ならば加速中であれば、通常よりも大幅に死ににくい。銃弾の速度なども、加速の倍率に応じて相対的に遅くなる。ユリアの身体が破壊される速度自体が、遅くなるということ。
痛みは変わらない。ユリアの体感時間では、再生も速くなっていない。だから、実際に戦闘でどれだけ有利に立ち回れるかは、精神力次第だろう。
覚悟が必要だ。どんな目に遭っても生き残る覚悟が。奏を護り、自分を護る覚悟。それがきっと力になる。
「どうしてそこまでするの?」
結局見ていたのだろうか。背後にいる奏からそう問われた。
「生き残るため。どこまでなら耐えられるか、知っておく必要がある」
奏の求めている答えとは少し違うのかもしれないと思いながらも、ユリアはそう答えた。再度の質問をされる前に、立ち上がって奏に訊ねる。

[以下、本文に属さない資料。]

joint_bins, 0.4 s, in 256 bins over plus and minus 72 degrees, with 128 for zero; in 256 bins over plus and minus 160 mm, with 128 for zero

「まだ知識が足りない。固有能力や、それを使った原作や脚本上での戦い方の話。歩きながら全部教えて。さっきの念動力でのトラップ、似たようなことやるシーンあったんじゃないの?」
「うん……。わたし、主人公失格だね……」
知っていたのなら、罠に嵌められないよう立ち回ることも可能だった。だから責任を感じているのだろう。先程泣いたのは、その贖罪の意味もあったのかもしれない。
俯いている奏の頭にそっと手を伸ばした。ゆっくりと撫でながら、努めて優しい声を出す。
「ちゃんと主人公してる。私はあなたの力に護られて生き延びた。それに、あなたがそういう子だからこそ、みんなが協力してくれるんじゃないの? あなたを護りたくなって」
「ユリちゃん……」
奏自身の持つ魔力なのだろうか。それとも篠川小波に設定された隠し能力なのだろうか。ユリアもそれに惹かれて、ただ自分の生存性を上げるための手段としてではなく、純粋に奏を護りたいという気持ちが出てきていた。